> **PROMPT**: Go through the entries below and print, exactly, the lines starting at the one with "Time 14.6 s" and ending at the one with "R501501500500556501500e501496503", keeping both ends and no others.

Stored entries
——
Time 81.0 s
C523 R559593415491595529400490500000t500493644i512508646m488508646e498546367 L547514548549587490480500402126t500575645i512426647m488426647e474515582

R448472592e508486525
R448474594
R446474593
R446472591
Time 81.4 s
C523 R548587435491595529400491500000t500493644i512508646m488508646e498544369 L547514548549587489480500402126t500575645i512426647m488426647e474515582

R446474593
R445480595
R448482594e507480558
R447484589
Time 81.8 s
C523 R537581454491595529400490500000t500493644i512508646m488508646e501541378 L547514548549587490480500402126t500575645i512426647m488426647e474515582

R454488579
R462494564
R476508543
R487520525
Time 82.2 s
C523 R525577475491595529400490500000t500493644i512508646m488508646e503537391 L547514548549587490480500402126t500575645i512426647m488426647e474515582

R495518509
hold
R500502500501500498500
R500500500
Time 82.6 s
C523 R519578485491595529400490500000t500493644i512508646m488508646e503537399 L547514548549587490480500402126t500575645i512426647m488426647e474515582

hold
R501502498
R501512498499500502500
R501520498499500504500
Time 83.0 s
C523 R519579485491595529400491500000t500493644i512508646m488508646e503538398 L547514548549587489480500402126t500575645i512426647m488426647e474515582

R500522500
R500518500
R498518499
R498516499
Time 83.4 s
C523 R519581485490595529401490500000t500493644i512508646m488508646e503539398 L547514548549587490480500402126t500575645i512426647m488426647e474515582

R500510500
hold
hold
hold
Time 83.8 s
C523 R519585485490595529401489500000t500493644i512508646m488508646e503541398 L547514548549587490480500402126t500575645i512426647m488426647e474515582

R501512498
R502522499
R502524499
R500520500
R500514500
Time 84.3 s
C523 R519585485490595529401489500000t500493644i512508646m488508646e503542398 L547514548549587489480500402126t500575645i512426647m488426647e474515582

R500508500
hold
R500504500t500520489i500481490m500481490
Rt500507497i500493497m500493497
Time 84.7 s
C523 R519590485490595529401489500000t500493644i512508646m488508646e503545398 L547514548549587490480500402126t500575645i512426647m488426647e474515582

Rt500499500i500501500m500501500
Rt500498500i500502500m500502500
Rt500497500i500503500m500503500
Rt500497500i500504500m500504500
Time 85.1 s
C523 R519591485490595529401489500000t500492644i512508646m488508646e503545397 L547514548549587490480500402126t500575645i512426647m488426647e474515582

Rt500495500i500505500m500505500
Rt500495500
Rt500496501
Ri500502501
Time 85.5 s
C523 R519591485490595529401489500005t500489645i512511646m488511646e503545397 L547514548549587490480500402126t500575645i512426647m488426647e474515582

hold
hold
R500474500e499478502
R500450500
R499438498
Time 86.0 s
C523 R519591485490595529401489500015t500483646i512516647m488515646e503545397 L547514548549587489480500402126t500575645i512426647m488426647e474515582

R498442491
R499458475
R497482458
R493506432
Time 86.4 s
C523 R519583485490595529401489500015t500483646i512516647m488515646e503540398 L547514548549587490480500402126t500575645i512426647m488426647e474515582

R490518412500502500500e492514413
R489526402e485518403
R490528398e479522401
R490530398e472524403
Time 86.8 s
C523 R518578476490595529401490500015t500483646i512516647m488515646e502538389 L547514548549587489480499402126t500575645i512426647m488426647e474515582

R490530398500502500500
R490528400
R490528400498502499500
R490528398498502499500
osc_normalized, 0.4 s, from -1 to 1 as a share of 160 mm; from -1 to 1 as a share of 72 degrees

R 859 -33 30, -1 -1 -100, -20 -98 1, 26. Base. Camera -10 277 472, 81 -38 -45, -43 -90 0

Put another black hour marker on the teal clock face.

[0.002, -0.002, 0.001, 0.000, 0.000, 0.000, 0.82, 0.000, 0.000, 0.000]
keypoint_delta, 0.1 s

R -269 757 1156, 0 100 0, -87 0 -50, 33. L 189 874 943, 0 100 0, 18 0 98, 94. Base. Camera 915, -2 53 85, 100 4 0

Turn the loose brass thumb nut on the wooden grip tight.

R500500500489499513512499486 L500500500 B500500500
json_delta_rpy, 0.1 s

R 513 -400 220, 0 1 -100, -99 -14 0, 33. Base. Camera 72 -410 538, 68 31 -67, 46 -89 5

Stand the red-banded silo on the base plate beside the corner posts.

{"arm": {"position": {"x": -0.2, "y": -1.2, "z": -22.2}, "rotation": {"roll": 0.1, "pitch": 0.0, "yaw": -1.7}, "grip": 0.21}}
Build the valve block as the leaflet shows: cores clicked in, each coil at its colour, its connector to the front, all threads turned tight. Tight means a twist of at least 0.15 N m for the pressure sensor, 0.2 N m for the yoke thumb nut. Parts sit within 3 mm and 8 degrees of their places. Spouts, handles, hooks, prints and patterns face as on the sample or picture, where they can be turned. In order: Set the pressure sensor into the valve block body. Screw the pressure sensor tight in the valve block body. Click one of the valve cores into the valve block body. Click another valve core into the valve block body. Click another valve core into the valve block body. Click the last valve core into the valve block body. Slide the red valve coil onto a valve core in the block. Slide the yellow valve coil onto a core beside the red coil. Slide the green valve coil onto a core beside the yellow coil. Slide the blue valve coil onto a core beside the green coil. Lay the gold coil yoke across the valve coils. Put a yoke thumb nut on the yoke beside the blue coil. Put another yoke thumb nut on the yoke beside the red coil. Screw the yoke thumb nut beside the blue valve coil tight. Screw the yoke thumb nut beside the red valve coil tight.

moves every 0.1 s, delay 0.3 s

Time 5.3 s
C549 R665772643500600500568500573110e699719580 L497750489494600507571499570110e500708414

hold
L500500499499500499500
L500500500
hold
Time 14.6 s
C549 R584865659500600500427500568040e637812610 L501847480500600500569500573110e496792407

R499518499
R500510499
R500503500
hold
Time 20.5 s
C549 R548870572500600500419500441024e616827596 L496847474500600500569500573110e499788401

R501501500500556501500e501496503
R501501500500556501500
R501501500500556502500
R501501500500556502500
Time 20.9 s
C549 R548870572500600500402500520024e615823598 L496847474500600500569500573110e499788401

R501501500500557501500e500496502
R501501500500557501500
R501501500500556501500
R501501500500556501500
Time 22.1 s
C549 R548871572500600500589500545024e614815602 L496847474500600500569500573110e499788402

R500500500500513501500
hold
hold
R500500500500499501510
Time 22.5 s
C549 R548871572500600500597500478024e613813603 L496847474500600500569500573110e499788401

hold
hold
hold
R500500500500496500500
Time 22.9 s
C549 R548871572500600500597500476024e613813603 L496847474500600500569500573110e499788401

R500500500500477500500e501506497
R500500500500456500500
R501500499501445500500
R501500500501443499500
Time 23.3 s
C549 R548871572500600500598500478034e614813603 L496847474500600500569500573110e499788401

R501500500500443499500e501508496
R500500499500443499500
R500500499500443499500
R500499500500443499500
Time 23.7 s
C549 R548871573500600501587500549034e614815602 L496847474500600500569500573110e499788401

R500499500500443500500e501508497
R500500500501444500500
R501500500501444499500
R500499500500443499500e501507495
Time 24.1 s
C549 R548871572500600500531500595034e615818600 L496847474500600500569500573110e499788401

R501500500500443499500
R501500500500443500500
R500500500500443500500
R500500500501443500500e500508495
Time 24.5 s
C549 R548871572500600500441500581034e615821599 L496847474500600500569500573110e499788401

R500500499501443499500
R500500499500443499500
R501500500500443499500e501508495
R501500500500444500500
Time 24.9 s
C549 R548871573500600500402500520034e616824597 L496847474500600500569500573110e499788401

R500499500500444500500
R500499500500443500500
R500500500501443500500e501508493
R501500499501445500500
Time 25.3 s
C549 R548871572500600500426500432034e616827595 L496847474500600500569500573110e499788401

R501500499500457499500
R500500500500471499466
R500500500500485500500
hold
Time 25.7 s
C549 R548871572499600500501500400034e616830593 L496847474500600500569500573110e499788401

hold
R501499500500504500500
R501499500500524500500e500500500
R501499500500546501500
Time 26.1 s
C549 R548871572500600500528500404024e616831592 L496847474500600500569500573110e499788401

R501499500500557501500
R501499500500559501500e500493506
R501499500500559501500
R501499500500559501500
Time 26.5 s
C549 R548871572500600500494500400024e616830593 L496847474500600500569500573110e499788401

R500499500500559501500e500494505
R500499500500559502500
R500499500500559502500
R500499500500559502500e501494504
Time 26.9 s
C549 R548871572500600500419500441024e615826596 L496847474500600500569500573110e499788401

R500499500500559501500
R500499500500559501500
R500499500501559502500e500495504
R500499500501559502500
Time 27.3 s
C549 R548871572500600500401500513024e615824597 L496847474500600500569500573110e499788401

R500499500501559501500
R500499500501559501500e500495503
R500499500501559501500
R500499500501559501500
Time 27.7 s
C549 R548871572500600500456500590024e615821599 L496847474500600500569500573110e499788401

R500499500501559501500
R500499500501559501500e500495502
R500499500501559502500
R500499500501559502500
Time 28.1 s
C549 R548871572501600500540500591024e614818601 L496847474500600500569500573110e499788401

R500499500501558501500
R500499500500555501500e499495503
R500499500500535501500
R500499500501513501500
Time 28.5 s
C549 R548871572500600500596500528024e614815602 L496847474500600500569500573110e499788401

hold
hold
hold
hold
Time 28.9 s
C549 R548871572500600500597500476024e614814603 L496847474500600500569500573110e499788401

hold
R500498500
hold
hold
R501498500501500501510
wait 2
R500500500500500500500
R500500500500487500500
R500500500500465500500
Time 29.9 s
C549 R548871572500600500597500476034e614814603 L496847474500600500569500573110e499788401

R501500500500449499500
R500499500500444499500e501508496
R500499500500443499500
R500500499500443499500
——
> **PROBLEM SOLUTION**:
Time 14.6 s
C549 R584865659500600500427500568040e637812610 L501847480500600500569500573110e496792407

R499518499
R500510499
R500503500
hold
Time 20.5 s
C549 R548870572500600500419500441024e616827596 L496847474500600500569500573110e499788401

R501501500500556501500e501496503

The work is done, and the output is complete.